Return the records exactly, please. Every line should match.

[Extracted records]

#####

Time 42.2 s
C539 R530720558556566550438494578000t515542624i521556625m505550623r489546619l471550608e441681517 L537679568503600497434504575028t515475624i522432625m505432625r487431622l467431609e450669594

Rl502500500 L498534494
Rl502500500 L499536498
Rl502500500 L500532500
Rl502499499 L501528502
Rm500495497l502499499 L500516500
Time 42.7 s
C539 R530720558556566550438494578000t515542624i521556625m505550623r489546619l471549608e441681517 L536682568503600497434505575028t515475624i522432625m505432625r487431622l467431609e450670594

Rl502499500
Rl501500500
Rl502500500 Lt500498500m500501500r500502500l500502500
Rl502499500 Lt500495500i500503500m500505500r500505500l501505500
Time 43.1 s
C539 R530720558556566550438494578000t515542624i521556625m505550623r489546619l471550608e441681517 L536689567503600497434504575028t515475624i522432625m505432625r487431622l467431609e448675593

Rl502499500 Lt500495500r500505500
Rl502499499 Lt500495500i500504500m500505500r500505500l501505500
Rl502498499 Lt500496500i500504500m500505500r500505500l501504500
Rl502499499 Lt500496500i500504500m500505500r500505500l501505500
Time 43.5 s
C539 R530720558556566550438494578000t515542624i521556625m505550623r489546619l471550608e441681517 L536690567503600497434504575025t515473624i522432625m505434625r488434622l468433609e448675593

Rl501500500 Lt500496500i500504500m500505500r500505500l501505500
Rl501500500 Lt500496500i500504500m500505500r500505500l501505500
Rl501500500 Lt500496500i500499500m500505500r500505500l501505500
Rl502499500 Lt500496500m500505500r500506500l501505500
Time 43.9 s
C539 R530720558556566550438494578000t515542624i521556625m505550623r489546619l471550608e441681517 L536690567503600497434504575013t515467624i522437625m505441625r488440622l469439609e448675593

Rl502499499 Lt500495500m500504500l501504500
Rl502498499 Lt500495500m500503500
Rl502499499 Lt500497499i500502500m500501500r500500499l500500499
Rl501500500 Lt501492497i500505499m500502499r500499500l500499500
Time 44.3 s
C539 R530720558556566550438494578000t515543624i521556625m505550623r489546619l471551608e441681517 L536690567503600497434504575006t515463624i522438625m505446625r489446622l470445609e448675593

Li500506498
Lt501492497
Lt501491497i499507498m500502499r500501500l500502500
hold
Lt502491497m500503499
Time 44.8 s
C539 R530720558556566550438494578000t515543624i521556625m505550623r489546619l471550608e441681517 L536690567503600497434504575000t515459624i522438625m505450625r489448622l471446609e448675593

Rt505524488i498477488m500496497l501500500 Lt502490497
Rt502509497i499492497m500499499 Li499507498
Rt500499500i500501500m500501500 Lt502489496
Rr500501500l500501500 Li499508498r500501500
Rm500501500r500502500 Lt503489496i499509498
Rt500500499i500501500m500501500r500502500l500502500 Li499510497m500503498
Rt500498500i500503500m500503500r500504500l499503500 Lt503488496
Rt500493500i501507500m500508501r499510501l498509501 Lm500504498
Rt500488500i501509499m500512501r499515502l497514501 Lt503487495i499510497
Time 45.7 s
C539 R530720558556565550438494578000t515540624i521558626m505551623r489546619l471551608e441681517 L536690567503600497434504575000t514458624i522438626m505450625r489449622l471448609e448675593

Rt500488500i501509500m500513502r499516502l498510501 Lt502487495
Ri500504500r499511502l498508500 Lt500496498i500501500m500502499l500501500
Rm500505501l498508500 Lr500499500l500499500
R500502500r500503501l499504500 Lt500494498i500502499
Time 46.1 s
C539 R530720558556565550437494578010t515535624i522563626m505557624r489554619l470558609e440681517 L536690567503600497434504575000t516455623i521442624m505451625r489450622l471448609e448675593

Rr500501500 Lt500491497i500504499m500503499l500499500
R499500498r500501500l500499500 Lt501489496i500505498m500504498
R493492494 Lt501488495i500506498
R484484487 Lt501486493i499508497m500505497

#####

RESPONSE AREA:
Time 42.2 s
C539 R530720558556566550438494578000t515542624i521556625m505550623r489546619l471550608e441681517 L537679568503600497434504575028t515475624i522432625m505432625r487431622l467431609e450669594

Rl502500500 L498534494
Rl502500500 L499536498
Rl502500500 L500532500
Rl502499499 L501528502
Rm500495497l502499499 L500516500
Time 42.7 s
C539 R530720558556566550438494578000t515542624i521556625m505550623r489546619l471549608e441681517 L536682568503600497434505575028t515475624i522432625m505432625r487431622l467431609e450670594

Rl502499500
Rl501500500
Rl502500500 Lt500498500m500501500r500502500l500502500
Rl502499500 Lt500495500i500503500m500505500r500505500l501505500
Time 43.1 s
C539 R530720558556566550438494578000t515542624i521556625m505550623r489546619l471550608e441681517 L536689567503600497434504575028t515475624i522432625m505432625r487431622l467431609e448675593

Rl502499500 Lt500495500r500505500
Rl502499499 Lt500495500i500504500m500505500r500505500l501505500
Rl502498499 Lt500496500i500504500m500505500r500505500l501504500
Rl502499499 Lt500496500i500504500m500505500r500505500l501505500
Time 43.5 s
C539 R530720558556566550438494578000t515542624i521556625m505550623r489546619l471550608e441681517 L536690567503600497434504575025t515473624i522432625m505434625r488434622l468433609e448675593

Rl501500500 Lt500496500i500504500m500505500r500505500l501505500
Rl501500500 Lt500496500i500504500m500505500r500505500l501505500
Rl501500500 Lt500496500i500499500m500505500r500505500l501505500
Rl502499500 Lt500496500m500505500r500506500l501505500
Time 43.9 s
C539 R530720558556566550438494578000t515542624i521556625m505550623r489546619l471550608e441681517 L536690567503600497434504575013t515467624i522437625m505441625r488440622l469439609e448675593

Rl502499499 Lt500495500m500504500l501504500
Rl502498499 Lt500495500m500503500
Rl502499499 Lt500497499i500502500m500501500r500500499l500500499
Rl501500500 Lt501492497i500505499m500502499r500499500l500499500
Time 44.3 s
C539 R530720558556566550438494578000t515543624i521556625m505550623r489546619l471551608e441681517 L536690567503600497434504575006t515463624i522438625m505446625r489446622l470445609e448675593

Li500506498
Lt501492497
Lt501491497i499507498m500502499r500501500l500502500
hold
Lt502491497m500503499
Time 44.8 s
C539 R530720558556566550438494578000t515543624i521556625m505550623r489546619l471550608e441681517 L536690567503600497434504575000t515459624i522438625m505450625r489448622l471446609e448675593

Rt505524488i498477488m500496497l501500500 Lt502490497
Rt502509497i499492497m500499499 Li499507498
Rt500499500i500501500m500501500 Lt502489496
Rr500501500l500501500 Li499508498r500501500
Rm500501500r500502500 Lt503489496i499509498
Rt500500499i500501500m500501500r500502500l500502500 Li499510497m500503498
Rt500498500i500503500m500503500r500504500l499503500 Lt503488496
Rt500493500i501507500m500508501r499510501l498509501 Lm500504498
Rt500488500i501509499m500512501r499515502l497514501 Lt503487495i499510497
Time 45.7 s
C539 R530720558556565550438494578000t515540624i521558626m505551623r489546619l471551608e441681517 L536690567503600497434504575000t514458624i522438626m505450625r489449622l471448609e448675593

Rt500488500i501509500m500513502r499516502l498510501 Lt502487495
Ri500504500r499511502l498508500 Lt500496498i500501500m500502499l500501500
Rm500505501l498508500 Lr500499500l500499500
R500502500r500503501l499504500 Lt500494498i500502499
Time 46.1 s
C539 R530720558556565550437494578010t515535624i522563626m505557624r489554619l470558609e440681517 L536690567503600497434504575000t516455623i521442624m505451625r489450622l471448609e448675593

Rr500501500 Lt500491497i500504499m500503499l500499500
R499500498r500501500l500499500 Lt501489496i500505498m500504498
R493492494 Lt501488495i500506498
R484484487 Lt501486493i499508497m500505497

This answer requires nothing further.